Cary Collection of Playing Cards
The Cary Collection is a vast archive of playing cards and related ephemera, offering a rich historical and visual resource. It provides scholars and enthusiasts with access to the evolution of card design, symbolism, and cultural significance across centuries and diverse traditions.
Where the word comes from
The term "Cary Collection" refers to the bequest of Melbert B. Cary Jr. to Yale University. Playing cards themselves have an obscure origin, likely emerging in Tang Dynasty China around the 9th century CE, evolving from paper money and dominoes, before migrating westward.
In depth
The Cary Collection of Playing Cards, held at the Beinecke Rare Book & Manuscript Library of Yale University in the United States, is one of the most significant assemblages of materials relating to playing cards and related ephemera in North America.
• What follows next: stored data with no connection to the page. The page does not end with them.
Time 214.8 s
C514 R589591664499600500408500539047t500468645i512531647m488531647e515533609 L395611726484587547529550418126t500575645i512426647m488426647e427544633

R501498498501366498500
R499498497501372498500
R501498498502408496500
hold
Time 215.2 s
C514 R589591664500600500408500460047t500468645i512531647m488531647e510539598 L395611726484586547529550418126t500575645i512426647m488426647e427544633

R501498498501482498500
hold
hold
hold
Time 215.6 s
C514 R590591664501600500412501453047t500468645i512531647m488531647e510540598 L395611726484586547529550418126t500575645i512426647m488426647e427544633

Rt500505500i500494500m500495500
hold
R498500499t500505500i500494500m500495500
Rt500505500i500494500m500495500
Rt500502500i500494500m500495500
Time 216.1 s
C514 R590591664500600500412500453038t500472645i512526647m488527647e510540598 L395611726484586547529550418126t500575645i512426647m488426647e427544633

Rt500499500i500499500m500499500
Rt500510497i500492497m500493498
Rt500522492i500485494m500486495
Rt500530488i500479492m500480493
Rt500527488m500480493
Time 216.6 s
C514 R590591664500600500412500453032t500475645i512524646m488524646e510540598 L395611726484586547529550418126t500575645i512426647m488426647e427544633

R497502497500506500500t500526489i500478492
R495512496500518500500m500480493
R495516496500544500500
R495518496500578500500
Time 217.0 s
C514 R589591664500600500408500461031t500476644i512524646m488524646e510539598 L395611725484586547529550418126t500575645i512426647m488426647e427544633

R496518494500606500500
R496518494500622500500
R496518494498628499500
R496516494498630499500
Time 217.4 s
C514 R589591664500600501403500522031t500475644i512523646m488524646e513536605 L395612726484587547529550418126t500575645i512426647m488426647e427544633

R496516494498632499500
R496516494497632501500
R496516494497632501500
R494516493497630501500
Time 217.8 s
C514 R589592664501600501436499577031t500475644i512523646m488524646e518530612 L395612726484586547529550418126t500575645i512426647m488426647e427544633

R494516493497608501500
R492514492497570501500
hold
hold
How different paths see it
What it means today
The Cary Collection, a treasure trove for those who see beyond the surface of mere pasteboard and ink, allows us to trace the lineage of a most curious and potent artifact: the playing card. These rectangles of compressed fiber, so often relegated to the ephemeral realm of amusement, carry within them the weight of centuries of human thought, artistry, and, crucially, esoteric inquiry. Mircea Eliade, in his explorations of the sacred and the profane, would surely recognize in the meticulously preserved decks within the Cary Collection a testament to humanity's enduring need to codify, to divine, and to understand the underlying patterns of existence.
The Hermetic tradition, in particular, has long found a fertile ground for its philosophical expressions within the structure and imagery of certain card decks, most notably the Tarot. The trump cards, with their allegorical figures of the Fool, the Magician, the High Priestess, and the Emperor, are not simply characters in a narrative but potent archetypes, embodying cosmic forces and stages of the soul's journey. These images, when contemplated, function as a form of visual meditation, a mnemonic system designed to awaken inner recognition of universal laws. Carl Jung’s work on archetypes resonates deeply here; the cards act as a mirror to the collective unconscious, reflecting the primordial patterns that shape our individual and shared human experience.
The very act of shuffling and drawing a card can be seen as a ritualistic engagement with the forces of chance and destiny, a symbolic act that invites introspection. The Cary Collection, by preserving such a wide array of these symbolic instruments, allows us to witness the evolution of this visual language, from its early, often more abstract, forms to the elaborate artistic expressions of later centuries. It is a reminder that even in the most commonplace objects, profound wisdom can be encoded, waiting for the discerning eye to perceive it. What appears as a simple game is, for the initiated, a profound tool for self-knowledge and cosmic understanding.